No boycott but Trinidad & Tobago PM skips CHOGM

Thursday, 14 November 2013 00:22 -     - {{hitsCtrl.values.hits}}

Port of Spain: Trinidad and Tobago’s Prime Minister Kamla Persad-Bissessar will not be attending the Commonwealth Heads of Government Meeting (CHOGM) in Sri Lanka this week due to her busy schedule, her office has announced. The Prime Minister’s office has insisted that she was not boycotting the meeting. Originally, Persad-Bissessar has planned to lead the delegation to the CHOGM after an official visit to China.
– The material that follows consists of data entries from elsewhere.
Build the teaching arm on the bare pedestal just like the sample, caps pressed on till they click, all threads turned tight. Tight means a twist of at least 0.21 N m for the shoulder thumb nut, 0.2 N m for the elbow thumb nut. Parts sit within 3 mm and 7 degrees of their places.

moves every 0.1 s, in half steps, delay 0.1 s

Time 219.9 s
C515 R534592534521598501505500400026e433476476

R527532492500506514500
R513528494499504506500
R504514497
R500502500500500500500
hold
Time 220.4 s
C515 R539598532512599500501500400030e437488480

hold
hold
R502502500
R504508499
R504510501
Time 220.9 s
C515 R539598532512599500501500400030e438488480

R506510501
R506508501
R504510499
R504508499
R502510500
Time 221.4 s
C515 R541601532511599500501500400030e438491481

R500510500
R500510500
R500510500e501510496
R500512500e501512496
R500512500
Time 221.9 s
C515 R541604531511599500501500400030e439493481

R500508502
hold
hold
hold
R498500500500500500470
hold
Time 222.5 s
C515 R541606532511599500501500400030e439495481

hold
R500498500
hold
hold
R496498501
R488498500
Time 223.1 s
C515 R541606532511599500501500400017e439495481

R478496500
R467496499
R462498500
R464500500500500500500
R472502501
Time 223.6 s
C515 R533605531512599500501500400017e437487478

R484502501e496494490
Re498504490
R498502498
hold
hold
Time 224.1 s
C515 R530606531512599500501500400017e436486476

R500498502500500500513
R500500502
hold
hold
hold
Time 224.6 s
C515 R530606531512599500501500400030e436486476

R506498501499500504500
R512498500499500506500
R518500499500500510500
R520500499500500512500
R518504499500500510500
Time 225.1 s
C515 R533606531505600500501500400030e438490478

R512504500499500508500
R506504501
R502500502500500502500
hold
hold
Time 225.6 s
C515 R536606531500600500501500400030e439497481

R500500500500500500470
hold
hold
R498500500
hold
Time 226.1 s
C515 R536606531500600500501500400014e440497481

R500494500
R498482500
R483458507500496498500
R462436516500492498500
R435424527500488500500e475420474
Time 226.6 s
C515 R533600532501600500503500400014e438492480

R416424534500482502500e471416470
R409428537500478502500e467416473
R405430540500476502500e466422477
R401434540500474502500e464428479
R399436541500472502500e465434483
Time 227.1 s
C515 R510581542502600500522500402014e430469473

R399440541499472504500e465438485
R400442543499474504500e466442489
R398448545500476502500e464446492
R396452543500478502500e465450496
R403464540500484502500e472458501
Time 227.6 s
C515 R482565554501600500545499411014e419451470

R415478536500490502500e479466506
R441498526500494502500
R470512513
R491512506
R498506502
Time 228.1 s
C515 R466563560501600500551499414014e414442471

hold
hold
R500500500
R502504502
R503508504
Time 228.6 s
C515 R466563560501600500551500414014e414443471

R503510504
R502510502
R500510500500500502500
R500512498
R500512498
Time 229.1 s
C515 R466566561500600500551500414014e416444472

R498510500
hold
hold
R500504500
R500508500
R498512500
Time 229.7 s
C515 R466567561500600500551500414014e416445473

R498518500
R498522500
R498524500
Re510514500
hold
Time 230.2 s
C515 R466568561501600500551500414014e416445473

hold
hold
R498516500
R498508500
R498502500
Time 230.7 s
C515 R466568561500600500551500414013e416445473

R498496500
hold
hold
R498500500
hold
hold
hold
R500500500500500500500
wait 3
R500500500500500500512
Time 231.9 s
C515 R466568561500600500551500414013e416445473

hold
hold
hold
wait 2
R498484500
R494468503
According to the Prime Minister’s spokesman, Francis Joseph, the trip to China last week was cancelled by mutual agreement of T&T and China. Both countries are looking to reschedule the trip next year, the spokesman has said. “The reason for not going to CHOGM is because of matters she has to deal with in Trinidad,” the Spokesman has told the Trinidad & Tobago Guardian. When asked whether Persad-Bissessar was boycotting CHOGM to draw attention to Sri Lanka’s human rights record, the Spokesman has said that it was not. “I have not been told of any boycott by the PM. I am aware that other countries are doing that but that is not the case with Mrs. Persad-Bissessar,” the PM’s Spokesman has said. According to official government sources back-to-back local government elections and by-election have prevented her attendance. In the absence of the PM, the T&T Minister of Foreign Affairs Winston Dookeran will be attending the Commonwealth meeting that is set to Commence on Friday in Colombo. Dookeran will be joined by the Permanent Secretary in the Office of the Prime Minister, Reynold Cooper, who is already in Colombo attending the Commonwealth Business Forum. In an e-mailed response to questions submitted by the T&T Guardian, the Prime Minister’s special adviser Shem Baldeosingh has said there could be no inference of a boycott because T&T was being represented by its Foreign Minister. He has said that President of Sri Lanka and the Commonwealth Secretary General were informed of the Prime Minister’s inability to travel to Colombo to attend the meeting. Canadian Prime Minister Stephen Harper, Indian Prime Minister Manmohan Singh and Mauritius Navin Chandra Ramgoolam have decided to boycott the Commonwealth Summit in Sri Lanka citing the country’s poor human right record as the reason.